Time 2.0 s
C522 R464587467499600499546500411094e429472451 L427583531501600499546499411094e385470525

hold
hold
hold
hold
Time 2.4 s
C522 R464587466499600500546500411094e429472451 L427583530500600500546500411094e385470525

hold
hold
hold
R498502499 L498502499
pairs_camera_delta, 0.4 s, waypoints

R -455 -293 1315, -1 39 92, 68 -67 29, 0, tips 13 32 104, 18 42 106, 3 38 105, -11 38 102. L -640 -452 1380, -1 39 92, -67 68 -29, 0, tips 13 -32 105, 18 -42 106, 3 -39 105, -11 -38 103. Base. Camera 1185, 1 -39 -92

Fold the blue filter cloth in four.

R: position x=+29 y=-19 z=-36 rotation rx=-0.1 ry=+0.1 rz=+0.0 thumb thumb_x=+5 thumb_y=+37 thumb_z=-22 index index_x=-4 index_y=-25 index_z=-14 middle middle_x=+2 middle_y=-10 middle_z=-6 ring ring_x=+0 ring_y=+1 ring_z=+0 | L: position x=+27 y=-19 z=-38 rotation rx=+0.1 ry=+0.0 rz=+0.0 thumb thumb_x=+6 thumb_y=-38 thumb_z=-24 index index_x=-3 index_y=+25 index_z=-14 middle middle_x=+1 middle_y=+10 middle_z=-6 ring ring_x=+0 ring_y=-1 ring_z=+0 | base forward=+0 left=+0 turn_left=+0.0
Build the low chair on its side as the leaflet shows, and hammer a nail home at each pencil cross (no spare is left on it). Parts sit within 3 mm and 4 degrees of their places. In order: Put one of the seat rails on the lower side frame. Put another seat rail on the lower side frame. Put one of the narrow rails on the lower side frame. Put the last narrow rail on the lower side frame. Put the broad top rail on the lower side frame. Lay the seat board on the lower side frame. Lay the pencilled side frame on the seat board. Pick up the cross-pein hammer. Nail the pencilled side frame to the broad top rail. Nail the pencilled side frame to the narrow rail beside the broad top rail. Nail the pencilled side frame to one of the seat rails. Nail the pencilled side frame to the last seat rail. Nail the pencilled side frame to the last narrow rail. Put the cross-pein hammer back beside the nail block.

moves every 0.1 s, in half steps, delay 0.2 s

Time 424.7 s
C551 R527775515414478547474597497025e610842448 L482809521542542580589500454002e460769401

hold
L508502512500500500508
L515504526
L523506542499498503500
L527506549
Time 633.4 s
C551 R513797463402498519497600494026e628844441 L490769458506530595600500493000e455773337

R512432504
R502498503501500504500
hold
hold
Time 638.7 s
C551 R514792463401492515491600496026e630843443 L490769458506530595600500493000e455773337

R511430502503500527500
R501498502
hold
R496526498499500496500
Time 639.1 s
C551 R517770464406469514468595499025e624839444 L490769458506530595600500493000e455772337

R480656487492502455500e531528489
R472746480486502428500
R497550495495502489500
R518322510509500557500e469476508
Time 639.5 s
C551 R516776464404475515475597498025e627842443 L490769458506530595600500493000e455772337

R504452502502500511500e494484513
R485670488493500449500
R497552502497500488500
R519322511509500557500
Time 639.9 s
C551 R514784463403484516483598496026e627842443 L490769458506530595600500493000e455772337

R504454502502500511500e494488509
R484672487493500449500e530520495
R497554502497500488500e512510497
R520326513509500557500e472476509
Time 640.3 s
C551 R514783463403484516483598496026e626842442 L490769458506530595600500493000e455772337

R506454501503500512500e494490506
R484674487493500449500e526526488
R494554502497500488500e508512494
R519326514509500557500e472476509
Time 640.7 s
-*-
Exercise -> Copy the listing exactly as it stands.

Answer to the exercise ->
Time 2.0 s
C522 R464587467499600499546500411094e429472451 L427583531501600499546499411094e385470525

hold
hold
hold
hold
Time 2.4 s
C522 R464587466499600500546500411094e429472451 L427583530500600500546500411094e385470525

hold
hold
hold
R498502499 L498502499
pairs_camera_delta, 0.4 s, waypoints

R -455 -293 1315, -1 39 92, 68 -67 29, 0, tips 13 32 104, 18 42 106, 3 38 105, -11 38 102. L -640 -452 1380, -1 39 92, -67 68 -29, 0, tips 13 -32 105, 18 -42 106, 3 -39 105, -11 -38 103. Base. Camera 1185, 1 -39 -92

Fold the blue filter cloth in four.

R: position x=+29 y=-19 z=-36 rotation rx=-0.1 ry=+0.1 rz=+0.0 thumb thumb_x=+5 thumb_y=+37 thumb_z=-22 index index_x=-4 index_y=-25 index_z=-14 middle middle_x=+2 middle_y=-10 middle_z=-6 ring ring_x=+0 ring_y=+1 ring_z=+0 | L: position x=+27 y=-19 z=-38 rotation rx=+0.1 ry=+0.0 rz=+0.0 thumb thumb_x=+6 thumb_y=-38 thumb_z=-24 index index_x=-3 index_y=+25 index_z=-14 middle middle_x=+1 middle_y=+10 middle_z=-6 ring ring_x=+0 ring_y=-1 ring_z=+0 | base forward=+0 left=+0 turn_left=+0.0
Build the low chair on its side as the leaflet shows, and hammer a nail home at each pencil cross (no spare is left on it). Parts sit within 3 mm and 4 degrees of their places. In order: Put one of the seat rails on the lower side frame. Put another seat rail on the lower side frame. Put one of the narrow rails on the lower side frame. Put the last narrow rail on the lower side frame. Put the broad top rail on the lower side frame. Lay the seat board on the lower side frame. Lay the pencilled side frame on the seat board. Pick up the cross-pein hammer. Nail the pencilled side frame to the broad top rail. Nail the pencilled side frame to the narrow rail beside the broad top rail. Nail the pencilled side frame to one of the seat rails. Nail the pencilled side frame to the last seat rail. Nail the pencilled side frame to the last narrow rail. Put the cross-pein hammer back beside the nail block.

moves every 0.1 s, in half steps, delay 0.2 s

Time 424.7 s
C551 R527775515414478547474597497025e610842448 L482809521542542580589500454002e460769401

hold
L508502512500500500508
L515504526
L523506542499498503500
L527506549
Time 633.4 s
C551 R513797463402498519497600494026e628844441 L490769458506530595600500493000e455773337

R512432504
R502498503501500504500
hold
hold
Time 638.7 s
C551 R514792463401492515491600496026e630843443 L490769458506530595600500493000e455773337

R511430502503500527500
R501498502
hold
R496526498499500496500
Time 639.1 s
C551 R517770464406469514468595499025e624839444 L490769458506530595600500493000e455772337

R480656487492502455500e531528489
R472746480486502428500
R497550495495502489500
R518322510509500557500e469476508
Time 639.5 s
C551 R516776464404475515475597498025e627842443 L490769458506530595600500493000e455772337

R504452502502500511500e494484513
R485670488493500449500
R497552502497500488500
R519322511509500557500
Time 639.9 s
C551 R514784463403484516483598496026e627842443 L490769458506530595600500493000e455772337

R504454502502500511500e494488509
R484672487493500449500e530520495
R497554502497500488500e512510497
R520326513509500557500e472476509
Time 640.3 s
C551 R514783463403484516483598496026e626842442 L490769458506530595600500493000e455772337

R506454501503500512500e494490506
R484674487493500449500e526526488
R494554502497500488500e508512494
R519326514509500557500e472476509
Time 640.7 s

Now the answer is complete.